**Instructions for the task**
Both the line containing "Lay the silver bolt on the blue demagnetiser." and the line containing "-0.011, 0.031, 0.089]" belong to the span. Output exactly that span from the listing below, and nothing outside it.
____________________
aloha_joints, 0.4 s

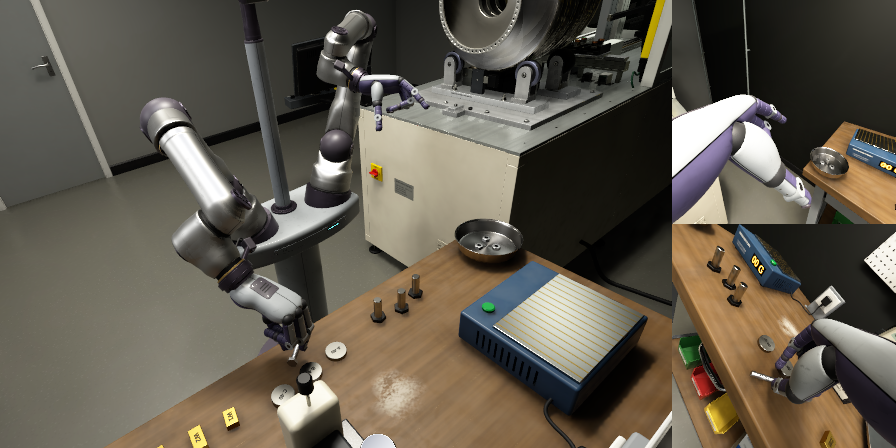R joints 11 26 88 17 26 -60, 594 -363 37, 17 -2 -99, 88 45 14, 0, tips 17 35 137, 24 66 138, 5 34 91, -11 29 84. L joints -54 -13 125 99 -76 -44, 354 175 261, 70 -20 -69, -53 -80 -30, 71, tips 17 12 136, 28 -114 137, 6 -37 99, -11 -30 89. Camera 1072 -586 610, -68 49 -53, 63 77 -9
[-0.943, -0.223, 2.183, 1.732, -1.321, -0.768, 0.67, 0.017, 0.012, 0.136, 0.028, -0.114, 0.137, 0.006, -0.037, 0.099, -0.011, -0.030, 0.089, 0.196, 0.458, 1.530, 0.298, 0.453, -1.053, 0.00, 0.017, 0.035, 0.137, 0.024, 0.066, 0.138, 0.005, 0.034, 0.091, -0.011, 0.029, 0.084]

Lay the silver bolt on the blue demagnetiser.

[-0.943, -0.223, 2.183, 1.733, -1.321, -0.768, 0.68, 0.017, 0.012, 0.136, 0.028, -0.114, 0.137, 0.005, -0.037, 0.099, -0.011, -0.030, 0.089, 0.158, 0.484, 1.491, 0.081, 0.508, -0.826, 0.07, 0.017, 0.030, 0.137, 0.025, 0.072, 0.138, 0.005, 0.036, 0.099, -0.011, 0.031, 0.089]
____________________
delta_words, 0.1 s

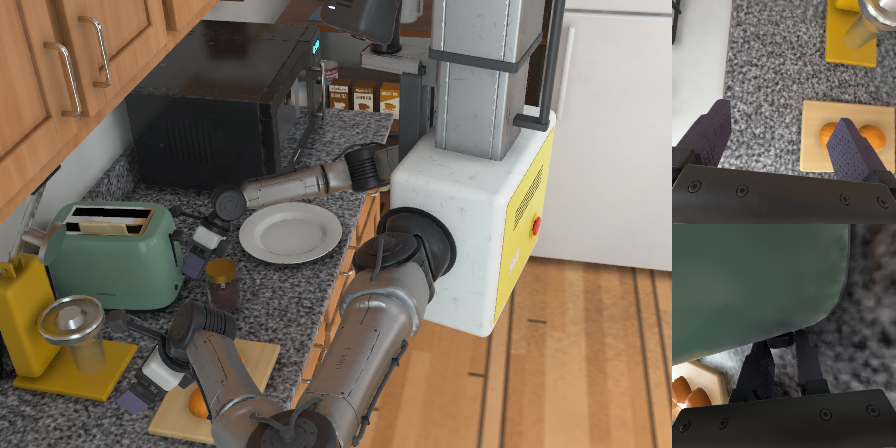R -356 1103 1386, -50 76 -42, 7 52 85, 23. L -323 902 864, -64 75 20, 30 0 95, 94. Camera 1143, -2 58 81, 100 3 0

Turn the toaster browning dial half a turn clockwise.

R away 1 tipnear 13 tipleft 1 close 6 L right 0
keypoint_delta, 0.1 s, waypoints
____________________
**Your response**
Lay the silver bolt on the blue demagnetiser.

[-0.943, -0.223, 2.183, 1.733, -1.321, -0.768, 0.68, 0.017, 0.012, 0.136, 0.028, -0.114, 0.137, 0.005, -0.037, 0.099, -0.011, -0.030, 0.089, 0.158, 0.484, 1.491, 0.081, 0.508, -0.826, 0.07, 0.017, 0.030, 0.137, 0.025, 0.072, 0.138, 0.005, 0.036, 0.099, -0.011, 0.031, 0.089]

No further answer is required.